A contagem regressiva em Alcântara ganhou um novo capítulo. Após dois adiamentos por falhas técnicas, o lançamento comercial do foguete sul-coreano está marcado para as 15h45 desta segunda-feira (22) — e não há mais margem para erro.
A ansiedade no Centro de Lançamento de Alcântara (CLA) é palpável. O cronograma já foi remarcado duas vezes, e agora resta uma única oportunidade: o lançamento do foguete Hanbit-Nano, da empresa sul-coreana Innospace, está marcado para as 15h45 desta segunda-feira (22). Segundo a Força Aérea Brasileira (FAB), este é o último dia da janela de lançamento — tornando esta a tentativa mais crucial para um marco histórico.
Se bem-sucedido, este será o primeiro lançamento comercial de um veículo espacial a partir do território brasileiro. Uma conquista que colocaria o Brasil, e especialmente o complexo maranhense, no mapa global dos negócios do setor.
Os percalços de um voo para a história
A estrada até a plataforma foi sinuosa. O primeiro adiamento veio na última quarta (17), quando uma anomalia no sistema de refrigeração do combustível obrigou a troca de componentes. A segunda tentativa, na sexta (19), foi abortada por um problema em uma válvula crítica do tanque de metano.
— Essa válvula é responsável por manter o controle adequado de pressão.

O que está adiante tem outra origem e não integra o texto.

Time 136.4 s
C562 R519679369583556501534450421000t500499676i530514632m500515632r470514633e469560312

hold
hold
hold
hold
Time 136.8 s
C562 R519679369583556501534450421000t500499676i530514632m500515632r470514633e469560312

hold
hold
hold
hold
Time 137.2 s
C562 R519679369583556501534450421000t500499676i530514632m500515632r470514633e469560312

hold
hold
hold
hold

Se falhar fechada, a pressão interna do tanque pode subir e levar a uma falha estrutural — explicou a Innospace em nota, detalhando o risco técnico.
Após a segunda suspensão, a equipe agiu rápido: drenou os combustíveis com segurança, posicionou o veículo na horizontal e fez uma inspeção minuciosa. A boa notícia? Nenhuma outra anomalia foi encontrada. A válvula reserva já está disponível para substituição, e a verificação final depende apenas da análise da causa raiz do defeito.

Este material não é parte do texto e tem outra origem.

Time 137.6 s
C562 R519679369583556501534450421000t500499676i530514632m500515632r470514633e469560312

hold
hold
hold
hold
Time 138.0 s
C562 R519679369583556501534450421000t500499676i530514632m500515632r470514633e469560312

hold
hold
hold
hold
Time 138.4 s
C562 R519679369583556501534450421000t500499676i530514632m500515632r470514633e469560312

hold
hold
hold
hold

O que o Hanbit-Nano leva para o espaço
O veículo que protagoniza essa novela espacial é um gigante de tecnologia: 21,8 metros de comprimento, 1,4 metro de diâmetro e cerca de 20 toneladas. Sua missão é levar cargas úteis à órbita baixa da Terra, a cerca de 300 km de altitude.
Na ponta do foguete, repousa a esperança de clientes internacionais. A coifa abriga oito cargas, incluindo cinco pequenos satélites para colocação em órbita e três dispositivos experimentais — desenvolvidos por instituições e empresas do Brasil e da Índia.
A operação, coordenada pela FAB, será transmitida ao vivo pelo canal da Innospace. O sucesso colocaria Alcântara em um novo patamar. Mas a pergunta que fica no ar, mais densa que a atmosfera local, é: o Brasil está pronto para transformar esses feitos isolados em uma rotina comercial? O CLA tem o potencial geográfico único. Agora, precisa provar que tem a confiabilidade operacional para acompanhá-lo.
O futuro do programa espacial brasileiro, de certa forma, também está na plataforma de lançamento nesta segunda-feira. O momento é crucial e exige uma estratégia impecável, assim como ocorre em outras áreas sensíveis do governo federal. A expectativa é que, após superar esses desafios técnicos, o país possa consolidar sua posição, evitando novos percalços que atrasem seu desenvolvimento tecnológico.